Swimming Competition Photography Guide
Swimming photography captures the explosive power of the start, the technique of the stroke, and the drama of the finish — all in a uniquely challenging wet environment.
Swimming Photography Environments
Swimming photography happens in challenging conditions: indoor pools with fluorescent overhead lighting that gives a green cast to the water, wet and reflective surfaces everywhere, and strictly defined positions around the pool deck. The action itself ranges from slow turns to explosive 50m sprints.
The Start Block: The Money Shot
The start is swimming photography's most dramatic moment. Capture the starting position — coiled and ready — the dive (body fully extended, horizontal above the water), and the entry (perfect streamline or splash). A 70–200mm from the pool end captures the diver head-on; a wide 24mm from the same level captures the full context.
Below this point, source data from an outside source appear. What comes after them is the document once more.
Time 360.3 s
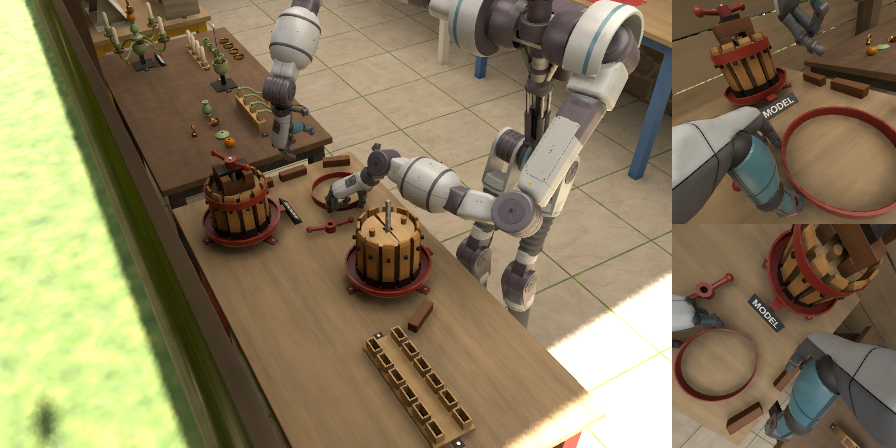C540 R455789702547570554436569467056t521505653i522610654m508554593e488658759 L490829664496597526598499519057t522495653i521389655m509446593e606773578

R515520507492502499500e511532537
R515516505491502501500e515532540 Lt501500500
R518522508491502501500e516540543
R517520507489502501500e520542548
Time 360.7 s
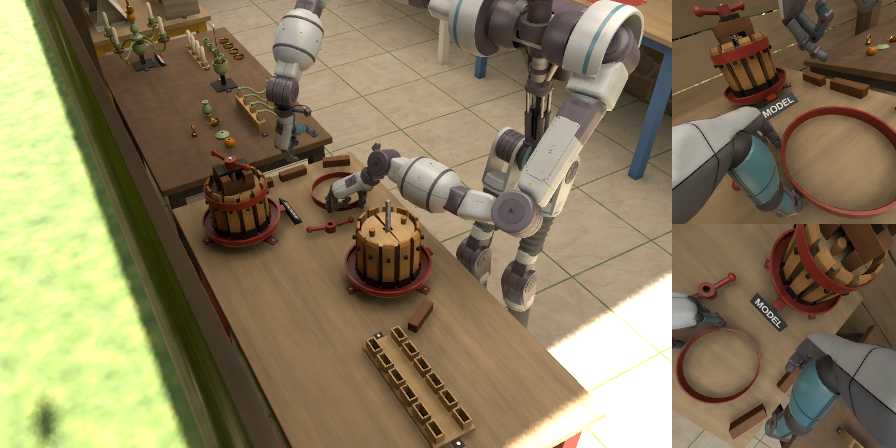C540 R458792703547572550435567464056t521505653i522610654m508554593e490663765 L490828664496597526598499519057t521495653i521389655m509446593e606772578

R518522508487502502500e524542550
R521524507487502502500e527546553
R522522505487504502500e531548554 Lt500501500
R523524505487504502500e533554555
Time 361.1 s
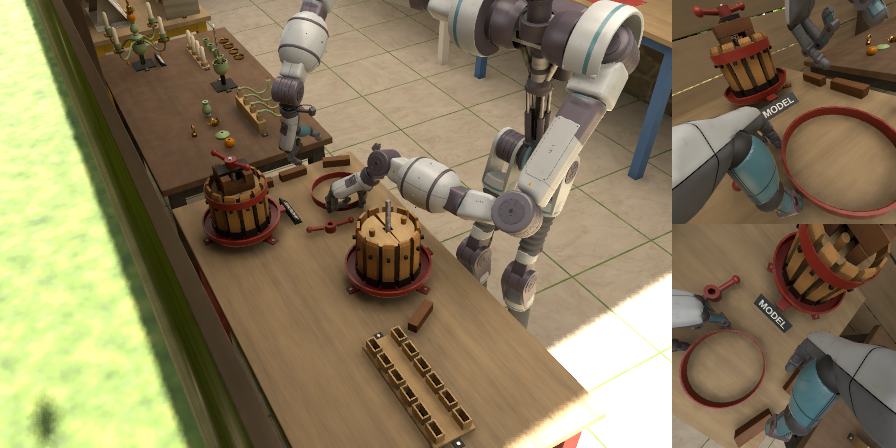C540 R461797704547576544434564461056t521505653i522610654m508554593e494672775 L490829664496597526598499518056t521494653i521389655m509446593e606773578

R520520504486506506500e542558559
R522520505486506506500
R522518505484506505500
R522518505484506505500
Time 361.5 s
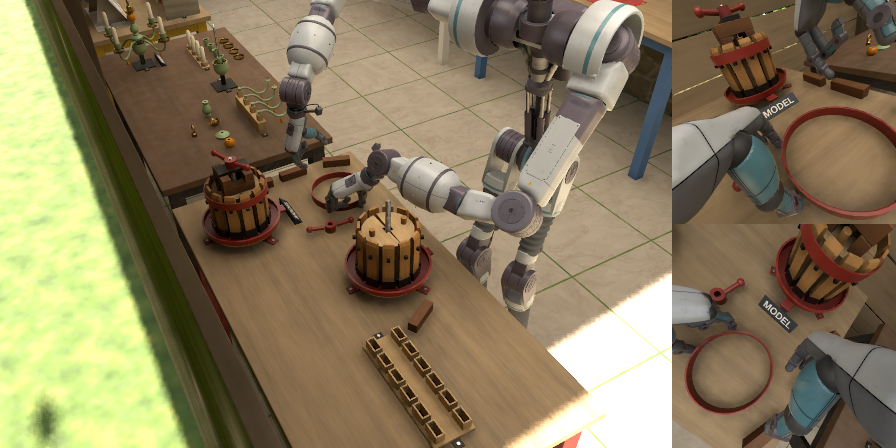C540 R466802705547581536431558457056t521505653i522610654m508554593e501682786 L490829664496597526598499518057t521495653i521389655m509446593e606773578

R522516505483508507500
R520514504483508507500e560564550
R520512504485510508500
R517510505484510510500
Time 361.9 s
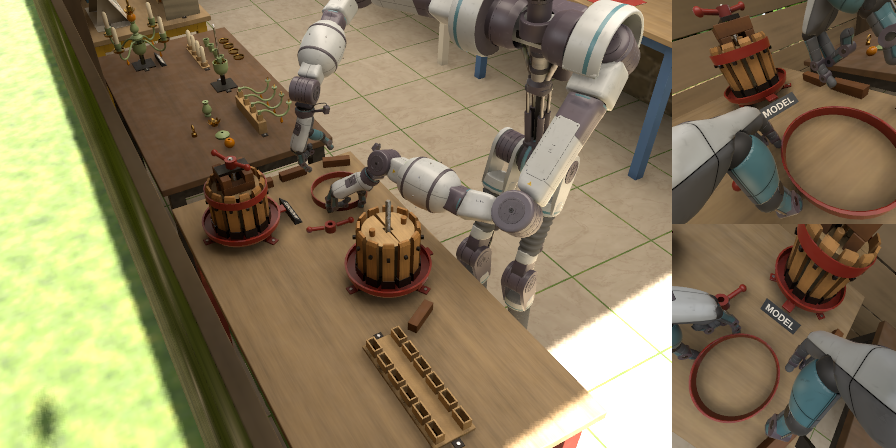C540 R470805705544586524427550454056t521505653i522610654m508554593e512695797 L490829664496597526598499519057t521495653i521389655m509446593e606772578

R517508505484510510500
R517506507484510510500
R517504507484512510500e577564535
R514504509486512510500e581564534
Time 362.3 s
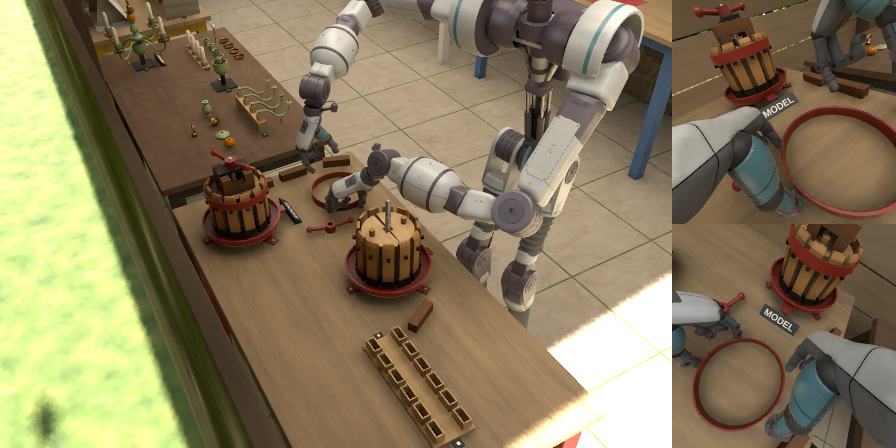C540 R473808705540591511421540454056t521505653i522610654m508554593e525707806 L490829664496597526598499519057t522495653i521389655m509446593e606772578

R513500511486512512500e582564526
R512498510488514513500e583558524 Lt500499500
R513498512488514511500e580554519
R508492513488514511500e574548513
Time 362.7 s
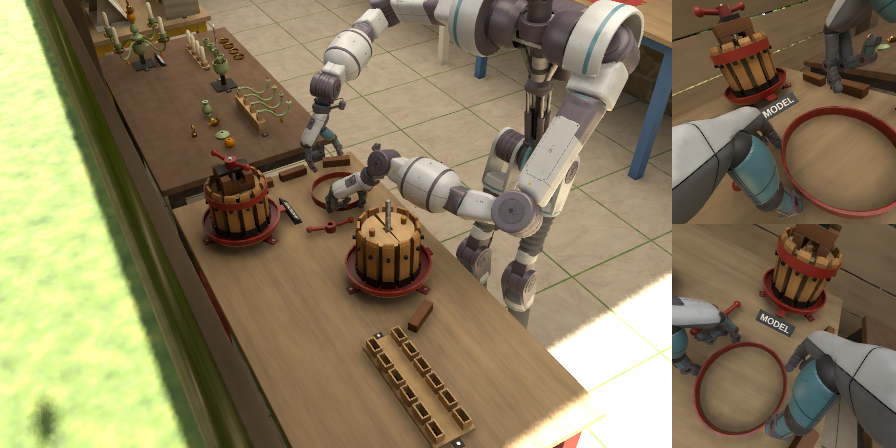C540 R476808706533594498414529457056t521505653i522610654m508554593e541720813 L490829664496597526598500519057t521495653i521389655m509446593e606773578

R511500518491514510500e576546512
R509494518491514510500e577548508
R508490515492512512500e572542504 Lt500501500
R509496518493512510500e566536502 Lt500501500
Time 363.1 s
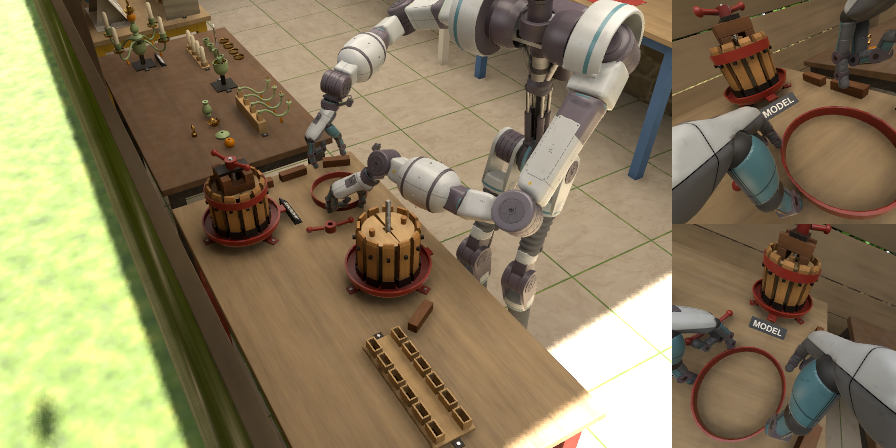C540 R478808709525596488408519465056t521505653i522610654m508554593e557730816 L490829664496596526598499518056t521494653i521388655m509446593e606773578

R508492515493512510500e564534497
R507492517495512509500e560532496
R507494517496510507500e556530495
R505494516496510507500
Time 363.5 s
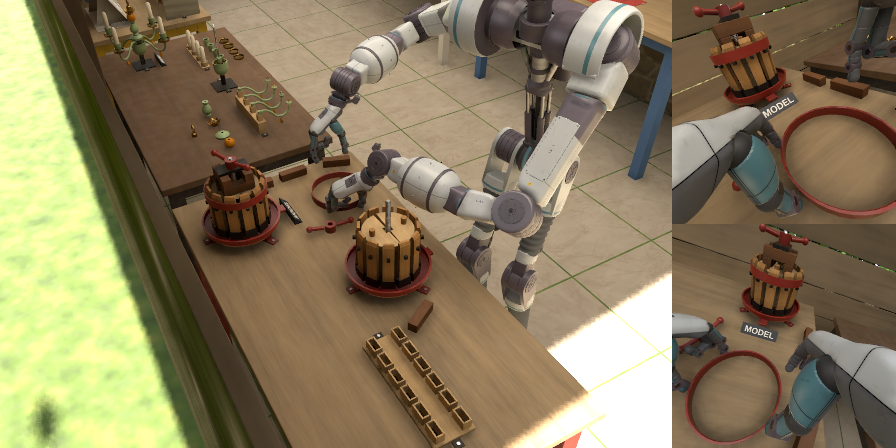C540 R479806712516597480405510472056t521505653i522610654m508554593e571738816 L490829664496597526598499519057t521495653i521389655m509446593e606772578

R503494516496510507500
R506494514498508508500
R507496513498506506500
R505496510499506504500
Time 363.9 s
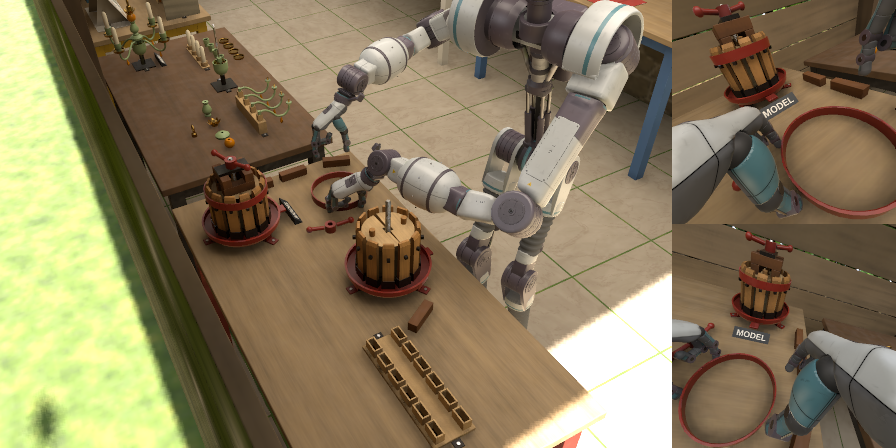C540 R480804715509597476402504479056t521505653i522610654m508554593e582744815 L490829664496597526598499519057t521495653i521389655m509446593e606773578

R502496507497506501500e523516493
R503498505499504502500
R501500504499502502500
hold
Swimming Competition Photography Tips
- Position at the end of the pool for dive sequences
- Shoot from pool level — not from above — for dynamic perspective
- Shutter speed: 1/2000s for clean start sequences
- For in-water stroke shots, 1/1000s shows technique with slight motion
- Capture finish touches — the wall contact and scoreboard reaction simultaneously
- Use a long lens to capture flip turns and underwater moments if pool is clear
Working with Pool Lighting
Indoor competition pools often have mixed lighting: sodium vapor overhead plus fluorescent side panels. Use Auto White Balance and correct aggressively in post. The blue-green color of pool water can be beautiful or distracting — decide your editing approach before the competition and apply it consistently.